Cluster Agreement Fit — cluster_agreement

This function calculates the cluster agreement fit for varying cluster sizes (k). Note that this function will call cluster_validation() for each k hence this function may take a while to execute for large data frames and large k.

This function will calculate how the cluster membership agreement among all observations. For each bootstrap sample, cluster membership is determined by using the predict() function so that each observation has exactly one cluster ID. This also means that both in- and out-of-bag samples are contributing to the fit statistic. The value in the matrix is a value between zero and one indicating the proportion of times the two observations had the same cluster membership.

Usage

cluster_agreement_fit(df, k = 2:6, verbose = interactive(), ...)

# S3 method for class 'cluster_agreement_fit'
plot(x, palette_type = "qual", palette = 1, palette_direction = -1, ...)

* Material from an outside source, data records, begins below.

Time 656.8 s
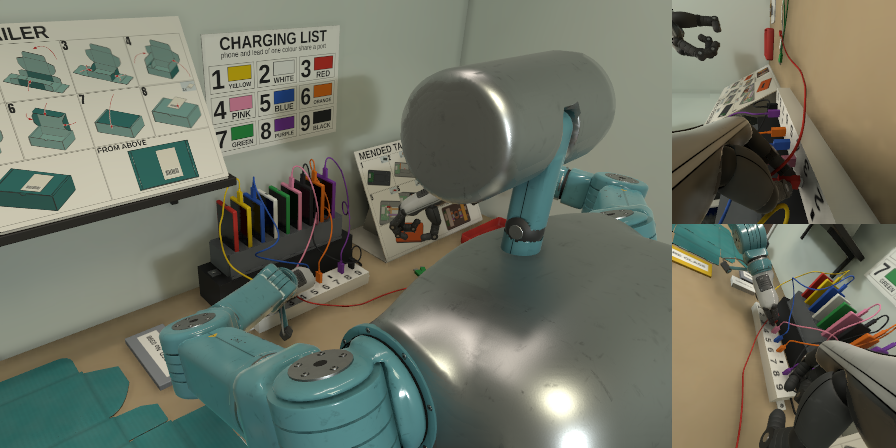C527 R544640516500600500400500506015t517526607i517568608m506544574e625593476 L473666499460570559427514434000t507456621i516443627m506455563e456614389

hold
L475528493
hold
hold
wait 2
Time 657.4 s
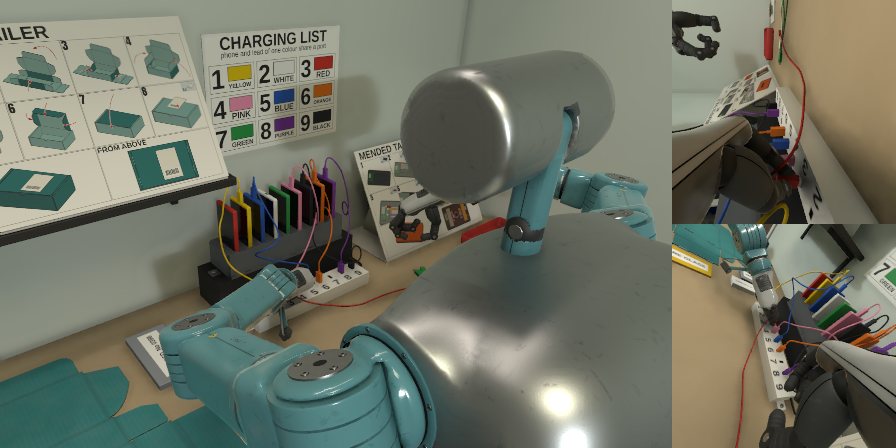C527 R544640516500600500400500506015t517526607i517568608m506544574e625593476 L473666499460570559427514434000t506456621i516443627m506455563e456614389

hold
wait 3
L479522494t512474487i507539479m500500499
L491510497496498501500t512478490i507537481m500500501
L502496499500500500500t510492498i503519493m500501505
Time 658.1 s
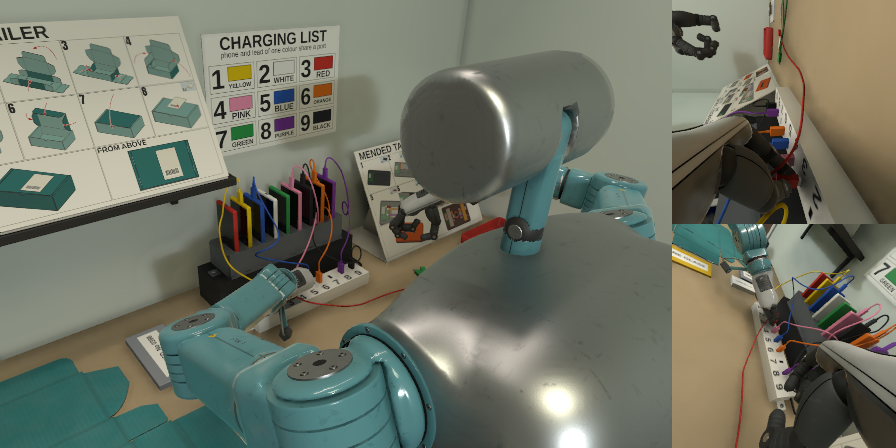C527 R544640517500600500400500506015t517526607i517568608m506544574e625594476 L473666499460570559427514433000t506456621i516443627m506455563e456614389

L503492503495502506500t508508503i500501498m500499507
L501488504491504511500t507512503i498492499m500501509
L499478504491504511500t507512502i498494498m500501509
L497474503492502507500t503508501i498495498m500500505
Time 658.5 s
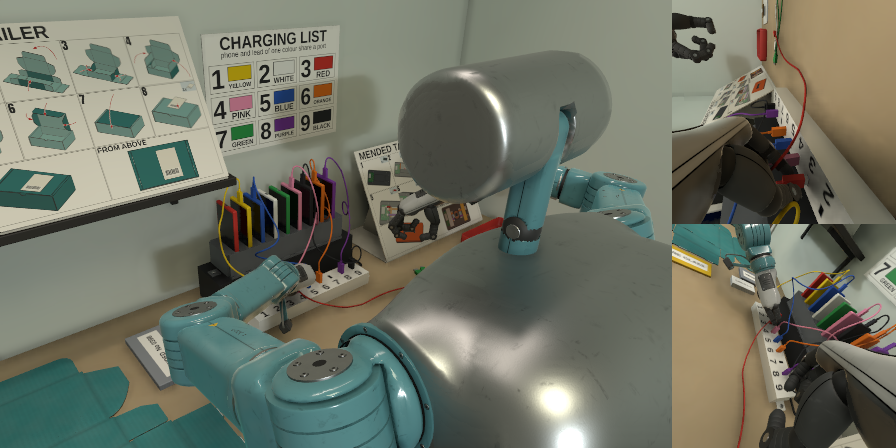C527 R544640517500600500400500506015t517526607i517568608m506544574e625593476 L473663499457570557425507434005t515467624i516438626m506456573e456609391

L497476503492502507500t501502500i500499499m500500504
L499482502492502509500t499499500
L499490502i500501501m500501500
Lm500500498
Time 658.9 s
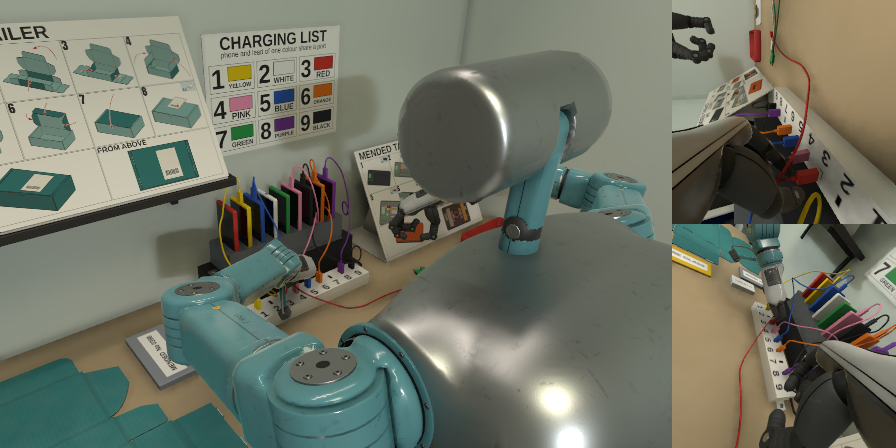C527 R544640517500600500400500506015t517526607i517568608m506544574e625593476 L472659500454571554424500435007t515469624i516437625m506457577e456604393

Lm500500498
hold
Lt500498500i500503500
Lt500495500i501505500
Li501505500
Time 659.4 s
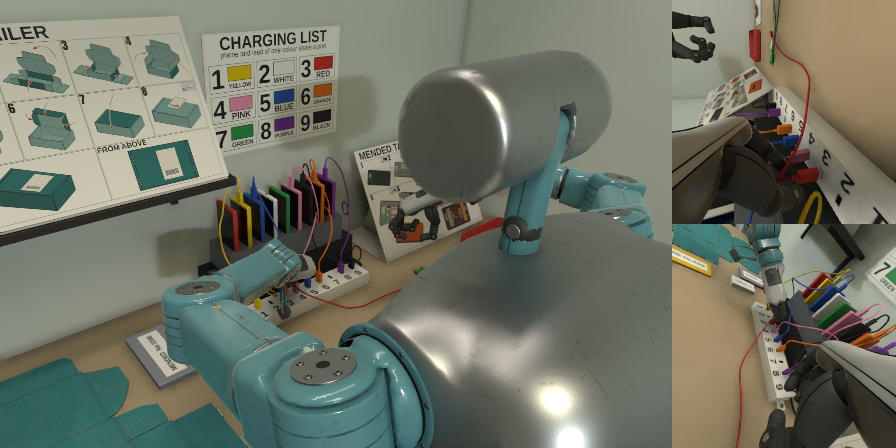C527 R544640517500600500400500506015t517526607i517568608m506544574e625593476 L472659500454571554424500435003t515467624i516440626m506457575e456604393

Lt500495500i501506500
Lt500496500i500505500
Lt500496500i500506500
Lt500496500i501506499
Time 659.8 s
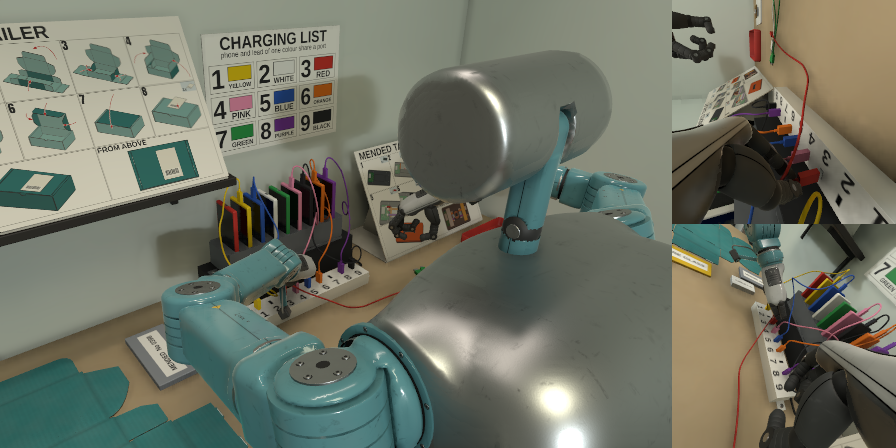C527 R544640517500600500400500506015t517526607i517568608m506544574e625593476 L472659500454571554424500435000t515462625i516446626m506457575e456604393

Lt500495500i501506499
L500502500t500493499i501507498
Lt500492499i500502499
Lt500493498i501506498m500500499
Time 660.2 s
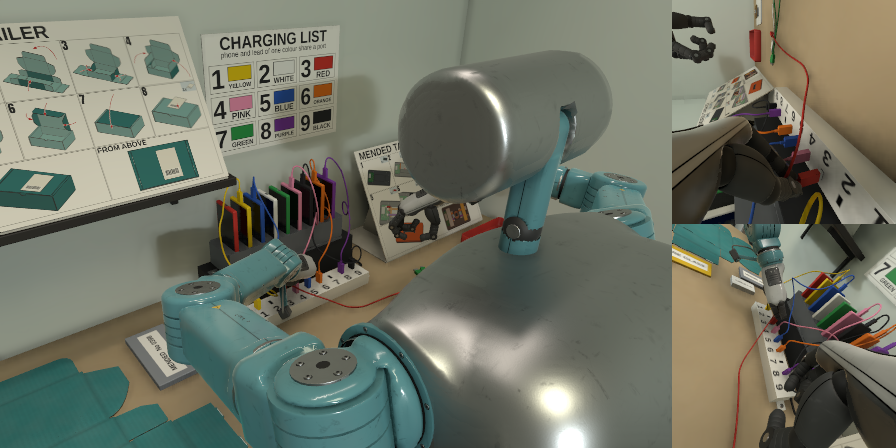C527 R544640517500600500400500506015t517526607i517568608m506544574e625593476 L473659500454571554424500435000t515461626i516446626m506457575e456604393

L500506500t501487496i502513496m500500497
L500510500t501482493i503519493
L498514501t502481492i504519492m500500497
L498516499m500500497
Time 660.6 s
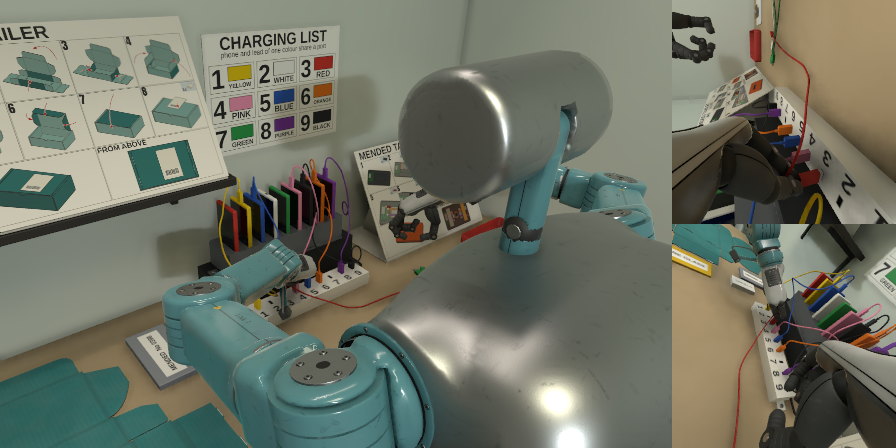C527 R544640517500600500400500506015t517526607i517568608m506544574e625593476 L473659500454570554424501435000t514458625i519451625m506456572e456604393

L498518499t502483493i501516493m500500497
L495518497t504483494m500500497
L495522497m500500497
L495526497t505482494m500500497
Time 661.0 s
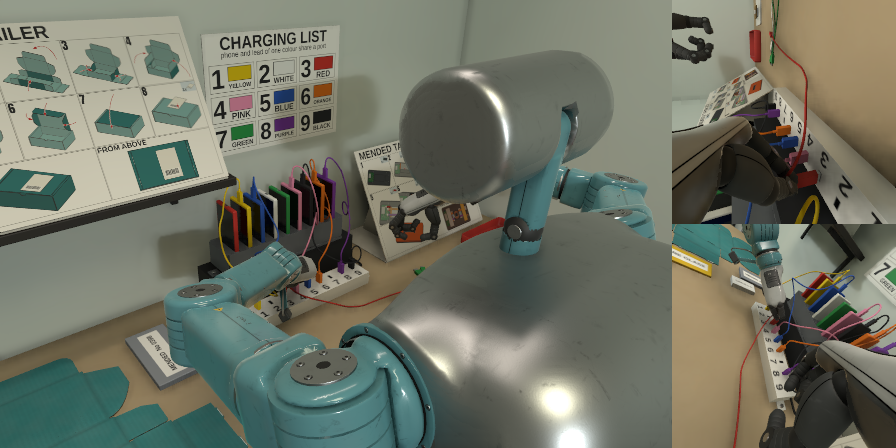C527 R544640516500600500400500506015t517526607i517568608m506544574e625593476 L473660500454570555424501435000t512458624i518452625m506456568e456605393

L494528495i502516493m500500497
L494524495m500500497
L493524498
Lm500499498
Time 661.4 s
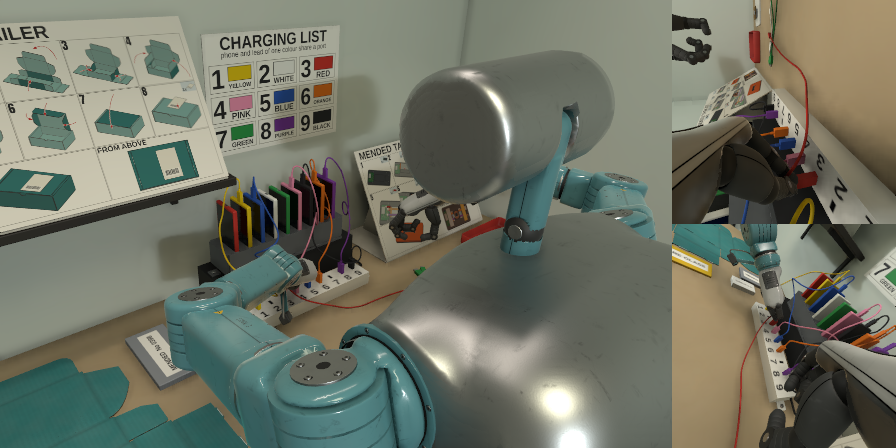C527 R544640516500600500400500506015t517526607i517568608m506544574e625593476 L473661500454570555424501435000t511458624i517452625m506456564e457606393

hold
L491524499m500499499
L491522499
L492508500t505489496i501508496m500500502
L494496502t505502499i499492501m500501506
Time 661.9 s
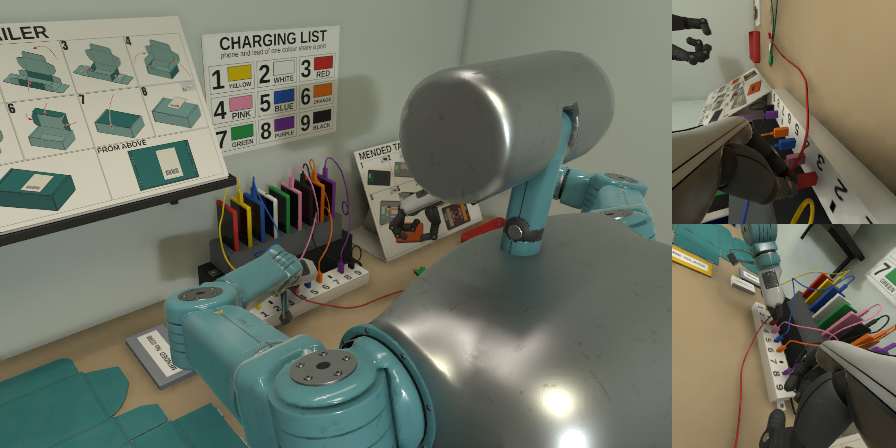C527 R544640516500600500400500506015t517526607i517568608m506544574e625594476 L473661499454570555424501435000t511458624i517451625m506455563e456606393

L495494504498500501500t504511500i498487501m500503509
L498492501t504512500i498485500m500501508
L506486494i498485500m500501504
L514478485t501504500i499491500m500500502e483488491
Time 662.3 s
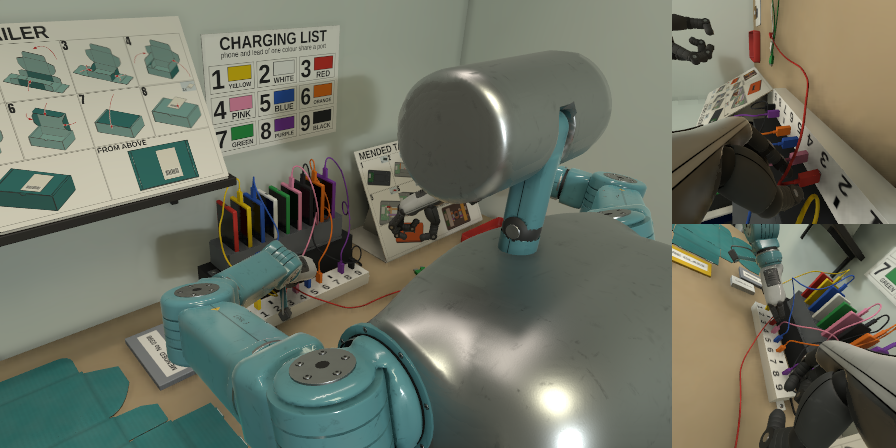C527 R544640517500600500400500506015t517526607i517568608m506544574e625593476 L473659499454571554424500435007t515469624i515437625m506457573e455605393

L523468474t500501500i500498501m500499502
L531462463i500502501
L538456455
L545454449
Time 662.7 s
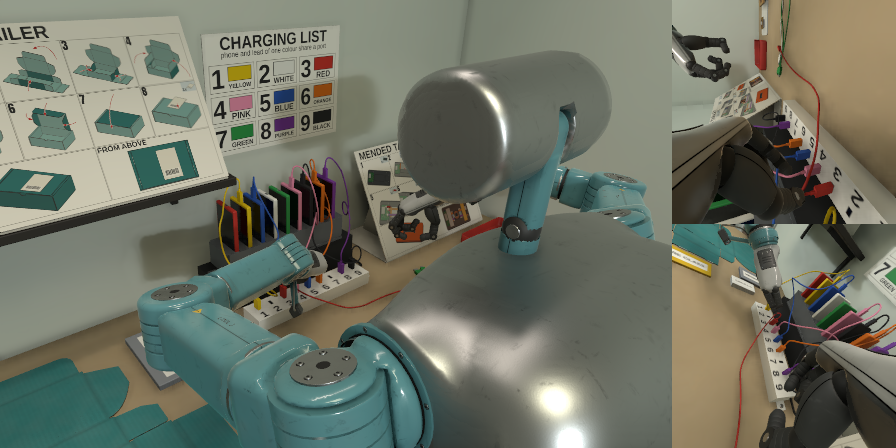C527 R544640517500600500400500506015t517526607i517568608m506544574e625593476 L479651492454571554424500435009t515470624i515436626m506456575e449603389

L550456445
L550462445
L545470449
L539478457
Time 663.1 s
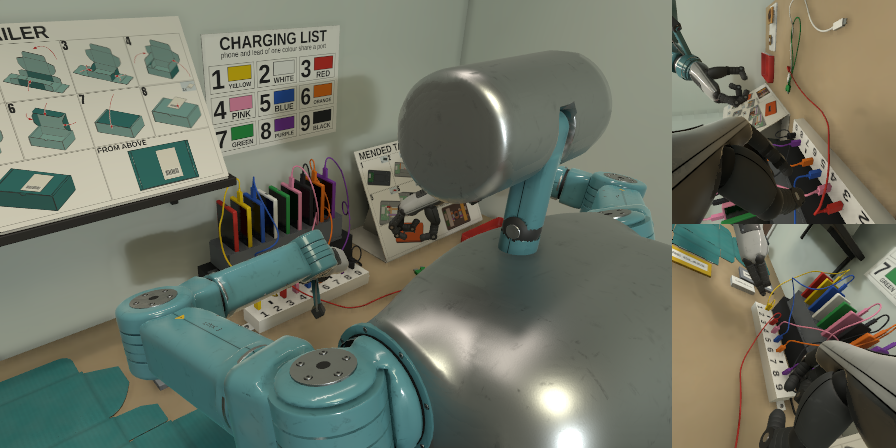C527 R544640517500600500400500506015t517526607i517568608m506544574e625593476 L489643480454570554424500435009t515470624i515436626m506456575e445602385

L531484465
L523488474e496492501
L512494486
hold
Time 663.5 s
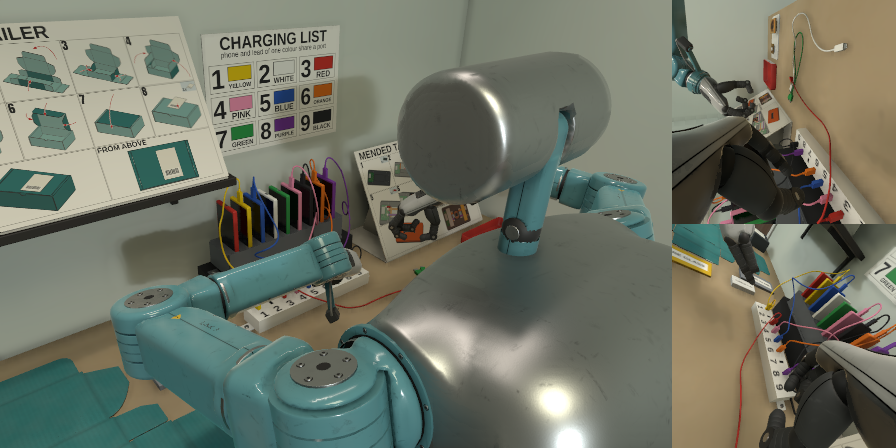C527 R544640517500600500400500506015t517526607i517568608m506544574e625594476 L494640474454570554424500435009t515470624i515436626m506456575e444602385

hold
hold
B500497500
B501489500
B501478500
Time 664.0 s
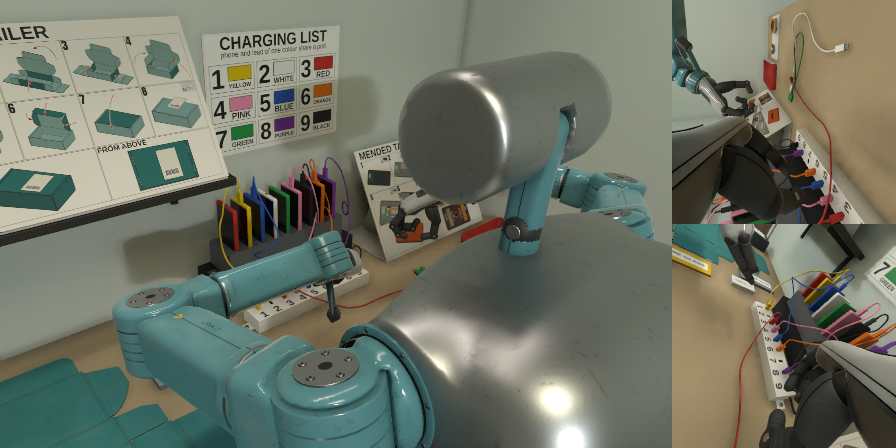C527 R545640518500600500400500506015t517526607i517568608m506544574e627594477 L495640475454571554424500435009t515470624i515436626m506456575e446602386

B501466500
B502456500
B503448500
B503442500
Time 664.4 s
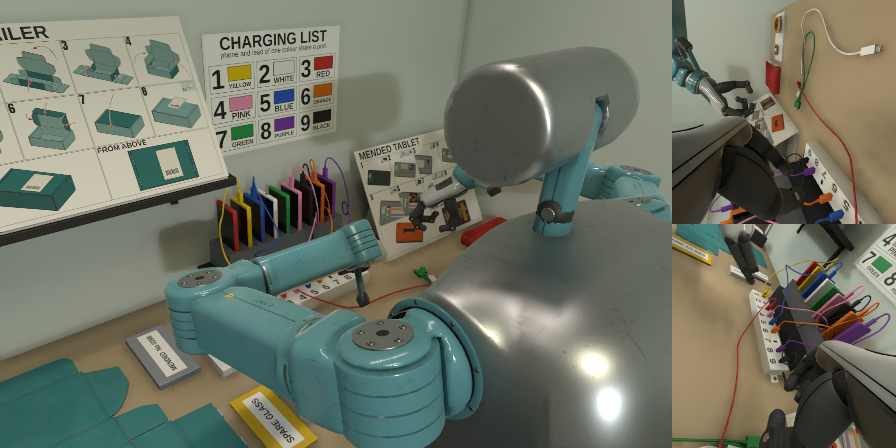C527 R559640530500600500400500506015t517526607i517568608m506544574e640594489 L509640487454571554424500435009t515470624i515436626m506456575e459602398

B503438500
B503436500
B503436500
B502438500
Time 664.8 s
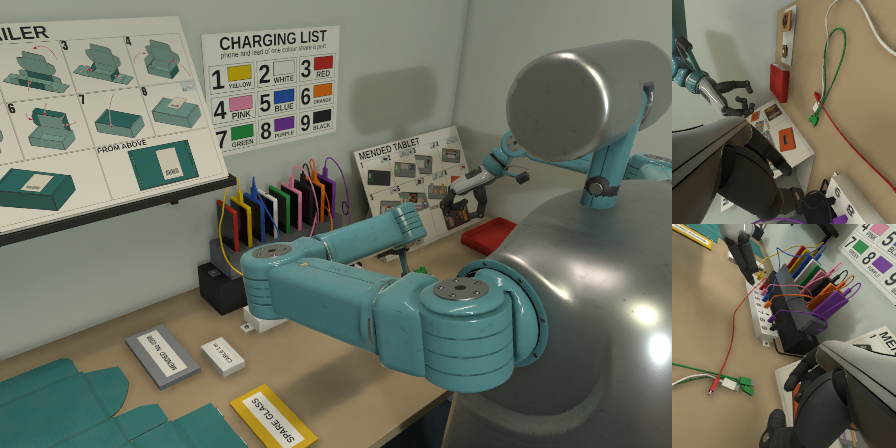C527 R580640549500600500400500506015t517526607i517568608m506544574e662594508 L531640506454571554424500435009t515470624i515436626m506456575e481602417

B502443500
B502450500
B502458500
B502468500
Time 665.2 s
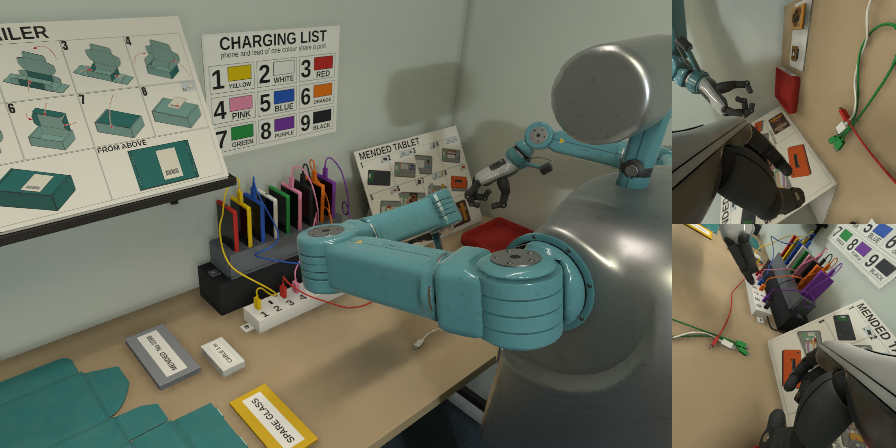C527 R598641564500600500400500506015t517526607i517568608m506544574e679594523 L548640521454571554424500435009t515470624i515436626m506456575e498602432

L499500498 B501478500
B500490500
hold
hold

# S3 method for class 'cluster_agreement_fit'
hist(x, exclude_agreements = FALSE, ...)

# S3 method for class 'cluster_agreement_fit'
print(x, ...)

# S3 method for class 'cluster_agreement_fit'
summary(object, thresholds, ...)

cluster_agreement(cv)

Arguments

df: data frame to estimate clusters. Note that all columns will be used in the estimation.
k: vector indicating the number of clusters to calculate the agreement fit for.
verbose: whether the function should print the status while running.
...: currently not used.
x: results from cluster_agreement_fit()
palette_type: One of "seq" (sequential), "div" (diverging) or "qual" (qualitative)
palette: f a string, will use that named palette.
palette_direction: Sets the order of colours in the scale.
exclude_agreements: if TRUE agreements of zero or one will be excluded from the bar plot. This may be helpful for seeing the pattern of how much agreement there may be when the mode is zero and/or one.
object: results from cluster_agreement_fit()
thresholds: a vector of thresholds to consider "perfect" agreement. Specifically, values, x, where x < 0 + threshold or x > (1 - threshold) are considered to agree. Additional columns of the format fitXXX where XXX is the threshold.
cv: a cluster_validation() object.

Value

a list of length length(k). Each element is a list with the following elements:

k: the number of clusters estimated.
cv: the results from cluster_validation()
ca_mat: the results from cluster_agreement()
caf: the cluster agreement fit.

a ggplot2 expression.

a data.frame providing the agreement fit for each k.

a matrix with how often each observations cluster membership agrees with all other observations across all bootstrap sample.

Details

The cluster agreement fit is a measure of how often observations are either in the same cluster or not. In a perfect agreement situation the matrix returned by cluster_agreement() will have all zeros or all ones indicating that a pair of observations are never in the same cluster or always in the same cluster, respectively.